The Goal
Let a user type /remote-control in a terminal app and immediately hand their session to any browser — phone, tablet, laptop — with full bidirectional control, real-time streaming, and secure pairing.
Architecture Overview
Three components communicate over persistent WebSocket connections: a Host (TUI app, Rust) that owns the session, a Relay Server (Node.js) that brokers messages, and Clients (browsers) that render and interact. The relay never modifies payloads — it receives JSON from one side and fans it out to the other.
The Relay Protocol
All messages are JSON with a type field. Four families: connection lifecycle (host_hello, client_connected, peer_disconnected), pairing (pairing_attempt, pairing_result), content (text_delta, text_done, tool_start, tool_result), and tabs/config (tab_opened, config_set, config_data).
Secure Pairing
Six-digit numeric code, rate-limited to 3 attempts, 5-minute expiry. After the first successful pairing, subsequent clients auto-pair. The code is short enough for phone entry but provides one-in-a-million entropy when rate-limited.
Real-Time Streaming
Token-by-token AI responses flow as text_delta events. The host uses a bounded broadcast channel (capacity 128). The browser appends each delta as a text node via document.createTextNode() — avoiding innerHTML and keeping XSS surface minimal.
Keepalive and Reconnection
Cloudflare kills idle WebSocket connections after ~100 seconds. The critical detail: standard WebSocket ping frames do NOT count as activity. Application-level JSON keepalive messages every 30 seconds solve this. Client reconnection uses exponential backoff with jitter.

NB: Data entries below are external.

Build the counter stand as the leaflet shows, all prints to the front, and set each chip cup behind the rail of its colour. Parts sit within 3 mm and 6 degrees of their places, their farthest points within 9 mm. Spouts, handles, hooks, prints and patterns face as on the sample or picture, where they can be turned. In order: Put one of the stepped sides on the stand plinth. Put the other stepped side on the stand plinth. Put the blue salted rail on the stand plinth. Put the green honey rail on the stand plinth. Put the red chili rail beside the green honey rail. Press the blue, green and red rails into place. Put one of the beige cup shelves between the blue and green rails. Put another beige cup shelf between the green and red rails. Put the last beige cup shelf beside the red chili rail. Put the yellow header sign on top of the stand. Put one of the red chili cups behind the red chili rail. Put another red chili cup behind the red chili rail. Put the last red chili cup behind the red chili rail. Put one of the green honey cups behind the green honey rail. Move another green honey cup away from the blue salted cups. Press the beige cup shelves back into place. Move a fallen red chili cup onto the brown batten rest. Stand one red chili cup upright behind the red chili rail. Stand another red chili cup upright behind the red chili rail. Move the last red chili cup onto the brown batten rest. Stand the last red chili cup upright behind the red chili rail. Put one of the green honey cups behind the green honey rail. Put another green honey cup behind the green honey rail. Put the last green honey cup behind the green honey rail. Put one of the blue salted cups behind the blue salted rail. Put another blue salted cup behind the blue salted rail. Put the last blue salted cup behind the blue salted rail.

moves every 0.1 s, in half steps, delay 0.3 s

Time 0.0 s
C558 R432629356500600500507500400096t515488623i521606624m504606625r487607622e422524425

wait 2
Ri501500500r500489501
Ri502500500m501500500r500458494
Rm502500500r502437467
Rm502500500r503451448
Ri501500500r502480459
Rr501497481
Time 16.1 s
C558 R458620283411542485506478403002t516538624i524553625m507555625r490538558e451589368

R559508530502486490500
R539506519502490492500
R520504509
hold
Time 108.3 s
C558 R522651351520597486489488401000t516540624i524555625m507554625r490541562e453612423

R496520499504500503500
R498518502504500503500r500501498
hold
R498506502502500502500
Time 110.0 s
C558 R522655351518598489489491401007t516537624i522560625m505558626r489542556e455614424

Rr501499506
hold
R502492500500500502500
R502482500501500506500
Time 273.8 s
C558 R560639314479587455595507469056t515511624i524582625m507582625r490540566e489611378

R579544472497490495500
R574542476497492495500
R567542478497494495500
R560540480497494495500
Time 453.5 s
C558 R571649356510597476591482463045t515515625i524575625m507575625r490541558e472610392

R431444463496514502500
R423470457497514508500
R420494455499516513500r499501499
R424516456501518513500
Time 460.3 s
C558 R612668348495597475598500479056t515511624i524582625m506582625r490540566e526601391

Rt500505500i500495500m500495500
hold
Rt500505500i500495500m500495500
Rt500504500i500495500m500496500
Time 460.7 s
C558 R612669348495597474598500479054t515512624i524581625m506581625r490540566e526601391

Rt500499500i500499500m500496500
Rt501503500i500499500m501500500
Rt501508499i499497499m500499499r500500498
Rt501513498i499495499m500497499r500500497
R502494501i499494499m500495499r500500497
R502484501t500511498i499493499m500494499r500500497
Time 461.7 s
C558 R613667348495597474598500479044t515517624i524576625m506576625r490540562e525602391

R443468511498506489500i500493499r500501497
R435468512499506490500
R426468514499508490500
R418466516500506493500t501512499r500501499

A minimal replay cache (session_meta + tab_opened events) orients reconnecting clients without replaying the full session.
Client Status Tracking
The relay sends __client_connected and __client_disconnected signals to the host with a count field. The host updates a status bar widget showing the pairing code and active client count: RC [847291, 2 clients].
Lessons Learned
- Cloudflare needs DATA frames, not just pings — cost hours of debugging
- Apache mod_proxy_wstunnel needs QSA flag for query string passthrough
- Status bar URL length — 77 characters consumes the entire bar; display only a short hash
The approach generalizes beyond AI terminals. Any native app wanting a live browser view can use the same pattern: a host that owns state, a stateless relay, and a browser client that renders what it receives.